LLM-based Corroborating and Refuting Evidence Retrieval for Scientific Claim Verification
Siyuan Wang, James R. Foulds, Md Osman Gani, Shimei Pan
TL;DR
CIBER tackles LLM hallucination in scientific claim verification by augmenting RAG with a fully unsupervised, model-agnostic framework that analyzes responses across multiple interrogation probes. It introduces MAI to generate diverse probes, RR to map outputs to {S,R,N}, and V&C to fuse evidence via WP, WIG, WBU, and a Meta Verdict, enabling robust verdicts without internal LLM access. Empirical results show CIBER substantially improves over traditional RAG, especially with advanced LLMs like GPT-3.5 and GPT-4, across synthetic and real climate and autism datasets, while highlighting trade-offs in probe design and evidence fusion. The work provides ground-truth datasets and practical insights for deploying LLM-based scientific claim verification in diverse domains with improved reliability and generalization.
Abstract
In this paper, we introduce CIBER (Claim Investigation Based on Evidence Retrieval), an extension of the Retrieval-Augmented Generation (RAG) framework designed to identify corroborating and refuting documents as evidence for scientific claim verification. CIBER addresses the inherent uncertainty in Large Language Models (LLMs) by evaluating response consistency across diverse interrogation probes. By focusing on the behavioral analysis of LLMs without requiring access to their internal information, CIBER is applicable to both white-box and black-box models.
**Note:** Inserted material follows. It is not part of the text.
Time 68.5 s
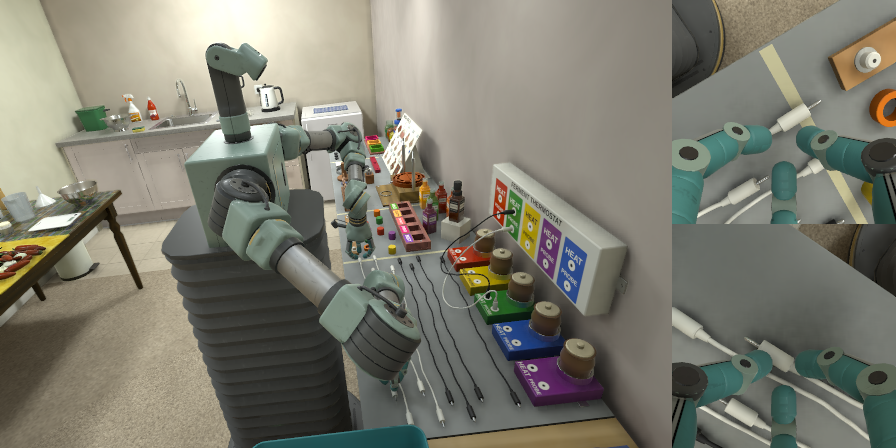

Furthermore, CIBER operates in an unsupervised manner, enabling easy generalization across various scientific domains. Comprehensive evaluations conducted using LLMs with varying levels of linguistic proficiency reveal CIBER's superior performance compared to conventional RAG approaches. These findings not only highlight the effectiveness of CIBER but also provide valuable insights for future advancements in LLM-based scientific claim verification.